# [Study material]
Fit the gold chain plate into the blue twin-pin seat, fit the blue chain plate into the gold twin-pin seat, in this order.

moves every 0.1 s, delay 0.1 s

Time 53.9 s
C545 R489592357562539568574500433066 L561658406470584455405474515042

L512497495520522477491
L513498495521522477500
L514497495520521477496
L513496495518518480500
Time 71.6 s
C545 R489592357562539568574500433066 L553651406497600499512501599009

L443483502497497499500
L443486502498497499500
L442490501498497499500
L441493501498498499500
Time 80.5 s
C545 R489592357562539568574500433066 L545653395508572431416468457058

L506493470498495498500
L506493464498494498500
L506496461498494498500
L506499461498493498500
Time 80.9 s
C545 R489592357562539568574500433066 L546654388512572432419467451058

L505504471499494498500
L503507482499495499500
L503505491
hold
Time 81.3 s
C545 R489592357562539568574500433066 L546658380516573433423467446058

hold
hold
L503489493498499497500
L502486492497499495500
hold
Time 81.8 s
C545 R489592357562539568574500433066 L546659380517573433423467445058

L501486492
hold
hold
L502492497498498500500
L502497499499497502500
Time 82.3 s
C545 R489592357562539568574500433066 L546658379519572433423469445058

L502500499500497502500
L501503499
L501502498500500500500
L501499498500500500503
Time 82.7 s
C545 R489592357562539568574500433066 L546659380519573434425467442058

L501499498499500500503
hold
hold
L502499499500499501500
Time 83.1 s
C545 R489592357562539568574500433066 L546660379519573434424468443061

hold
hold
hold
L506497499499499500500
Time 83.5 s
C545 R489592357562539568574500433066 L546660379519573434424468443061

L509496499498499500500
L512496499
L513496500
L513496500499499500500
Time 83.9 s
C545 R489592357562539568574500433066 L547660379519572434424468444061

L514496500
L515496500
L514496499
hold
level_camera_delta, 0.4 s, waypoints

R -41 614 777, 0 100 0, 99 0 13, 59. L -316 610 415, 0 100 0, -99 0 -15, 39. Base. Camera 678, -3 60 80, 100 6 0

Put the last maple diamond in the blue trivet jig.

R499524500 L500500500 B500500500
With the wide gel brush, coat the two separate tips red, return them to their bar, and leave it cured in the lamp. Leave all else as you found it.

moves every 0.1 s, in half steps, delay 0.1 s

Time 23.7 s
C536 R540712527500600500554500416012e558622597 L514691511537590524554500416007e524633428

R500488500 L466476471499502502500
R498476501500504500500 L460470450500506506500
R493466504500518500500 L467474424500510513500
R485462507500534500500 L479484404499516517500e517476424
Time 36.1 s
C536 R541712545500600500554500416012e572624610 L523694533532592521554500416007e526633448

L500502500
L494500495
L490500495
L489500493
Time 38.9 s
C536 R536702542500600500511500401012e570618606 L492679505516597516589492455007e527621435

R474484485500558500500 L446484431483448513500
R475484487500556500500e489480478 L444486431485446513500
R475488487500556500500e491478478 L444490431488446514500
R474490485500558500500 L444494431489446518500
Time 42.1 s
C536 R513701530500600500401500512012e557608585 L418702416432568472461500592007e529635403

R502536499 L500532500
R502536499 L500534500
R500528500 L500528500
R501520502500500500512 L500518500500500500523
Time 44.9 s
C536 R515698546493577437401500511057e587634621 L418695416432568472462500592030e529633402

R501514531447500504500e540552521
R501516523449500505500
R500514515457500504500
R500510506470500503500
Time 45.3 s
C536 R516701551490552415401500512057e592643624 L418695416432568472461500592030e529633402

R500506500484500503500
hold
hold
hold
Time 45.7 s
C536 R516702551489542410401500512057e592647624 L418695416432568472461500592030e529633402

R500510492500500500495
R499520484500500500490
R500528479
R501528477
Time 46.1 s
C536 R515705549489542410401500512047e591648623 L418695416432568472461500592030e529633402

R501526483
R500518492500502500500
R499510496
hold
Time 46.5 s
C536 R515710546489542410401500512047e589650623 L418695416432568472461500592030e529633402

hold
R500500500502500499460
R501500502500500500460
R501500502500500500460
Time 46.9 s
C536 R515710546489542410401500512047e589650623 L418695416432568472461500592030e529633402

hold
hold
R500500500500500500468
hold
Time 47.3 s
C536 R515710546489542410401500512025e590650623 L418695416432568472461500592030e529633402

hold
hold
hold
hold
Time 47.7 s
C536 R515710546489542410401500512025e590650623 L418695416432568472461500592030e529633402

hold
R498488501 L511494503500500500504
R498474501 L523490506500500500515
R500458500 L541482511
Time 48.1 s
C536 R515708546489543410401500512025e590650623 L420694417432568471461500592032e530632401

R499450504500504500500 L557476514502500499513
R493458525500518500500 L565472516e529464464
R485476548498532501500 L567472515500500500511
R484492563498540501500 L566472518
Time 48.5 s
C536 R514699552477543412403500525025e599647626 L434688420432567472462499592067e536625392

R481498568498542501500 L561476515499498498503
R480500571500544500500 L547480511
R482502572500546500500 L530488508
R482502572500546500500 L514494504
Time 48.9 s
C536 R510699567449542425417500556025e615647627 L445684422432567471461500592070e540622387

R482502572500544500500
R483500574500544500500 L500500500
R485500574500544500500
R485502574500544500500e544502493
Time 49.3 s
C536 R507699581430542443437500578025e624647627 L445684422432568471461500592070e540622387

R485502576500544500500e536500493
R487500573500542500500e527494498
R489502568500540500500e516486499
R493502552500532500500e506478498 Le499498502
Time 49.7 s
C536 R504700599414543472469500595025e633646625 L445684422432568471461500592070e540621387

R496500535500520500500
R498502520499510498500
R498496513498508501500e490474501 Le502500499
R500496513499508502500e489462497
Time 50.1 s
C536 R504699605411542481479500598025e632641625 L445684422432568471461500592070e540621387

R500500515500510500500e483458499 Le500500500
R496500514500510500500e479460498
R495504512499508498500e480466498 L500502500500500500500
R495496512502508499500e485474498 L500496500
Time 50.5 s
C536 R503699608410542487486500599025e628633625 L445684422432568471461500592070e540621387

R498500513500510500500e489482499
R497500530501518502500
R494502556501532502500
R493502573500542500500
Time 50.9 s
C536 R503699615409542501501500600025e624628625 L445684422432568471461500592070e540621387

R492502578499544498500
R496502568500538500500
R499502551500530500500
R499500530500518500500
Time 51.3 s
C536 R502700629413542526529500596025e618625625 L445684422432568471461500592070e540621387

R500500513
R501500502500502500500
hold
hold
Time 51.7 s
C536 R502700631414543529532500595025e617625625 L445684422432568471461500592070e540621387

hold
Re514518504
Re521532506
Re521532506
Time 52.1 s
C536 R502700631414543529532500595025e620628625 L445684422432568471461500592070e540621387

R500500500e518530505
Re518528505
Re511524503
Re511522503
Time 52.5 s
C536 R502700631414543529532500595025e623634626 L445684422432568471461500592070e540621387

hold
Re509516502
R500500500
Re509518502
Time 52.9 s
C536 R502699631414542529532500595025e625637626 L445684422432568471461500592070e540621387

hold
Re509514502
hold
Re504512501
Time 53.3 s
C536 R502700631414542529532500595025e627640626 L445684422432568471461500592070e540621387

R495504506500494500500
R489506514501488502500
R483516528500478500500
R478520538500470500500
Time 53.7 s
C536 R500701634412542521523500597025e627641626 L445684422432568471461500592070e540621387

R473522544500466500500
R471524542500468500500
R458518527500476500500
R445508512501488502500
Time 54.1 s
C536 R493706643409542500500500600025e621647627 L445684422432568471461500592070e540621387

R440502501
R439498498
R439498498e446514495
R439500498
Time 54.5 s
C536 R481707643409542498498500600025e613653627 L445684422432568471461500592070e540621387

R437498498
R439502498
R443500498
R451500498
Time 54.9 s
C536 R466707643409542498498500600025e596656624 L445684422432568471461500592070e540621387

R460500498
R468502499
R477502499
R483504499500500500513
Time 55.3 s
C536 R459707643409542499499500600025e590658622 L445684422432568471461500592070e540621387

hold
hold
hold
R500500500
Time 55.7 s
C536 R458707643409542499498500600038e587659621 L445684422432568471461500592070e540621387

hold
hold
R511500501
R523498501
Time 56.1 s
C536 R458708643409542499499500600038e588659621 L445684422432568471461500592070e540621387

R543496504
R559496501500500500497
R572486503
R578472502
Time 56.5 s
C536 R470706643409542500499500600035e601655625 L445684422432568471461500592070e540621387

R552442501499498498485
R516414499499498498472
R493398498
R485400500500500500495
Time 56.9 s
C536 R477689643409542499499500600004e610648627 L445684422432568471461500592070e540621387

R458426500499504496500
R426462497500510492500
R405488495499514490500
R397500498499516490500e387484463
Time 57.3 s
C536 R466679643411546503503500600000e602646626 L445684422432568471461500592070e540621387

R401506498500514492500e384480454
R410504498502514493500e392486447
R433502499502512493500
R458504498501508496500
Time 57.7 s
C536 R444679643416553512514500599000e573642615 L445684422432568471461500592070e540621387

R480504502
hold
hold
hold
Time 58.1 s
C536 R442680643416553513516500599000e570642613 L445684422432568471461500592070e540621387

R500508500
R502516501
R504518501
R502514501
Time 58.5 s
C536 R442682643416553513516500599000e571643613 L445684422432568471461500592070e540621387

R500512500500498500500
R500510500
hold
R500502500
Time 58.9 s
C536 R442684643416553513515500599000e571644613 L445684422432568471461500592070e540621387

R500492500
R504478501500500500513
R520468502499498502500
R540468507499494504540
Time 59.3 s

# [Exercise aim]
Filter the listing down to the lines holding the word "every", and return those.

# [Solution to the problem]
moves every 0.1 s, delay 0.1 s
moves every 0.1 s, in half steps, delay 0.1 s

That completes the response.